“社外”は最良の処方箋か?

昨年のウッドフォード社長電撃解任、そしてまさかの“飛ばし”発覚、と不祥事の大波に襲われたオリンパスが、ようやく4月20日の臨時株主総会後の新体制を発表した。

「11人の取締役のうち、過半数の6人は取引関係のない企業の出身者や弁護士」

という布陣。

「株主の推薦」でボードに入る人(海外投資家の受けが良い人々)もいれば、旭化成最高顧問、花王前会長、そして新日鉄の常務まで務めた企業法務界の重鎮・西川元啓弁護士といった産業界を代表する方々も、ボードメンバーに勢ぞろい、ということで、一見すると文句なしの布陣のようにも思えるが、それでも、日経紙は、

最高経営責任者(CEO)を他社から招くなど大胆な改革を断行して、世界に変化をアピールしても良かった」

という久保利英明弁護士のコメントを掲載して、“まだまだ”というプレッシャーをかけようとしているように見える*1

だが、今回の“オリンパス・ショック”への対応策として、“社外の人間を連れてくる”ことが最良の方策なのか、と言われれば、個人的には首を傾げたくなるところも多い。

創業家”の威光の前に、取締役会がまったく機能しなかった大王製紙の子会社(あるいは大王製紙本体も)であれば、そういった方策も一応は有効と言って良いだろう。

ことは単純な“巨額貸付”で、取締役会をきちんと開催しさえすれば、「そんなことはやるべきではない」という結論が導ける世界の話だからだ。

しかし、オリンパスの場合はそうではない。

資金調達を担当する財務部門の一部の人間が、経営トップを巻き込み、外部のコンサルタントをフル活用して素人には到底見抜けない巧妙なスキームを作り、自部門以外の人間には見えないところで粛々と実行していた、というのが、例の“飛ばし“事件の構図である。

三者委員会の報告書が指摘するように、事件が発覚した今となって見れば、“見抜けるはずの兆候”は取締役会付議議案の中にも顕れていた、ということができるのだろうが*2、何年か後にこんな大きな騒ぎになることを知らない人々がいくら膝を突き合わせて議論したところで、当時の各取締役の知見に照らせば、巧妙なスキームを維持するための各施策の真の背景を見抜くことは、難しかったのではないかと思われる。
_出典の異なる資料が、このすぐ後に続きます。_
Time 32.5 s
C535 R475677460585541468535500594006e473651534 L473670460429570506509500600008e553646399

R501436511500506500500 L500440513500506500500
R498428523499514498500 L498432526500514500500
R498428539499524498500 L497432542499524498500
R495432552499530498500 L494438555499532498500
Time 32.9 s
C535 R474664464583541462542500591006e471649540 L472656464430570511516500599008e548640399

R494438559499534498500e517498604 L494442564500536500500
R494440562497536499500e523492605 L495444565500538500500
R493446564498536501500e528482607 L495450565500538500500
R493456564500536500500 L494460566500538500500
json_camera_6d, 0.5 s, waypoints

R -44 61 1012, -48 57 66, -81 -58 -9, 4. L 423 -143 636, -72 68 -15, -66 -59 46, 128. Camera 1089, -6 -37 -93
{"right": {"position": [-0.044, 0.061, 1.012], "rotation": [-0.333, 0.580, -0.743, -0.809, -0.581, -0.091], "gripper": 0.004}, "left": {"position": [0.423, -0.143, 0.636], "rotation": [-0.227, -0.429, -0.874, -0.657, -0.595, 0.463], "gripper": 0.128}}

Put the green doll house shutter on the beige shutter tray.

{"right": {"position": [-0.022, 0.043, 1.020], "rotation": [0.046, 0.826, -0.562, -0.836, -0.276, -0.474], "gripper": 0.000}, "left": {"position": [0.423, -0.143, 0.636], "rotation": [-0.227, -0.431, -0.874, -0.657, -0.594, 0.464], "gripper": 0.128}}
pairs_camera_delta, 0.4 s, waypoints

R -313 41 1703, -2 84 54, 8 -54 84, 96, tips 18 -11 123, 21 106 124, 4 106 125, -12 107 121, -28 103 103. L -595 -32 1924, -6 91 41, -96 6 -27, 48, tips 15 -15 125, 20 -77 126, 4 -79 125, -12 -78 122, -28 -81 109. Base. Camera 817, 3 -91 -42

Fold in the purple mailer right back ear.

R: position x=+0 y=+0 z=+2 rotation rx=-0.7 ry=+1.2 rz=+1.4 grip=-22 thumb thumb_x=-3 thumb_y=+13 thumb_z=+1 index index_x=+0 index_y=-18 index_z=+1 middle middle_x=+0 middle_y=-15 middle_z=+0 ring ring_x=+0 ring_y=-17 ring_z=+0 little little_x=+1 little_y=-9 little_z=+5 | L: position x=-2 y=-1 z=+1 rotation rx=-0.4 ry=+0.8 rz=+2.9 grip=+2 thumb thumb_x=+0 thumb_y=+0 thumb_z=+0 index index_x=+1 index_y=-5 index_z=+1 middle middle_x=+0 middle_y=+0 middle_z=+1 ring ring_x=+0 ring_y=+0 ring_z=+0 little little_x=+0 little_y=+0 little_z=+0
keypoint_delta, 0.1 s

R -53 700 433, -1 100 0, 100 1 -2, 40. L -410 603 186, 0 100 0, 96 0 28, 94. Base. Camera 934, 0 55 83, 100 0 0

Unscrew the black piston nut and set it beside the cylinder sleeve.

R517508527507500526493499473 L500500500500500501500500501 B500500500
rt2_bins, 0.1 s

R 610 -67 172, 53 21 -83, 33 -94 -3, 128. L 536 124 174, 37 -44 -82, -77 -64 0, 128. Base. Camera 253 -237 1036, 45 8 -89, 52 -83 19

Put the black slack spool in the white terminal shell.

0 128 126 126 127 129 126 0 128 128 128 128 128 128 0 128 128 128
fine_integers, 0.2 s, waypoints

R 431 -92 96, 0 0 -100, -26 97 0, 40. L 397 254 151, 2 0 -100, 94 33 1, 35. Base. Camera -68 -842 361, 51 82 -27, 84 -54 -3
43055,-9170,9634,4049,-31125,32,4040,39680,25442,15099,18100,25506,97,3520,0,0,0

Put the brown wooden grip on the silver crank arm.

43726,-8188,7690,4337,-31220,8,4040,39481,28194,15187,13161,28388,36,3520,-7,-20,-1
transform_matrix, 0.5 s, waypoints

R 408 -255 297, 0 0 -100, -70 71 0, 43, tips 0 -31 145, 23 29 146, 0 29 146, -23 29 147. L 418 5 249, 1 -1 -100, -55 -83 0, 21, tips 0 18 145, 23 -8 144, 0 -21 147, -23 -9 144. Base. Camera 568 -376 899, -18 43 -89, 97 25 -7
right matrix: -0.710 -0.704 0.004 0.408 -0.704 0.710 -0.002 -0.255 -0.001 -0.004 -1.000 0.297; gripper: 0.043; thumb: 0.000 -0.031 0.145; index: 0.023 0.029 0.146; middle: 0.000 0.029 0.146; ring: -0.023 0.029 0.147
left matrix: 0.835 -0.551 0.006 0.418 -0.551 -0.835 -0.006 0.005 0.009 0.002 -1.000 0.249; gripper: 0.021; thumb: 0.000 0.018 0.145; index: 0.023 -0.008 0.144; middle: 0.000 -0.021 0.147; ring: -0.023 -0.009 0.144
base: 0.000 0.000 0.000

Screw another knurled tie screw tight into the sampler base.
現に、問題の議案に反対を唱えなかったことを理由として、会社から責任を追及されている取締役の中には、「社外取締役」も含まれている。


社外の方を招きいれれば、トップや他の役員との関係で、取締役会等の会議の場でしがらみなく発言し、議決に参加できる、というメリットがある一方で、業務執行部門で何をやっているのか、その背景はどこにあるのか、といった経営判断の基礎となる情報、がボードメンバーが入ってきにくくなるのは間違いないところ。

奇しくも、2月26日付けの朝刊において、ソニーの取締役会議長を長年務めてきた小林陽太郎氏が、

社外取締役が多ければいいというわけでもない。ソニーの場合、取締役会で社内の経営情報が足りないと感じることがあった。ソニーは今後、社内の取締役をもっと増やした方がいいかもしれない」(日本経済新聞2012年2月26日付け朝刊・第7面)

と述べておられるように、どんなに優秀な人々をボードメンバーに揃えたところで、肝心の情報が入手できなければ何の意味もない、宝の持ち腐れとなってしまうのは間違いない。

そういった点を踏まえて、今後のオリンパスがどのようなガバナンス体制を組んでいくのか、そして、それをメディアがどう評価するのか、といった点について、見守っていく必要があるのではないか、と考えているところである。

*1:日本経済新聞2012年2月28日付け朝刊・第11面。

*2:例えば、国内3社の買収価額算定に際してのあまりに不合理な経営計画など。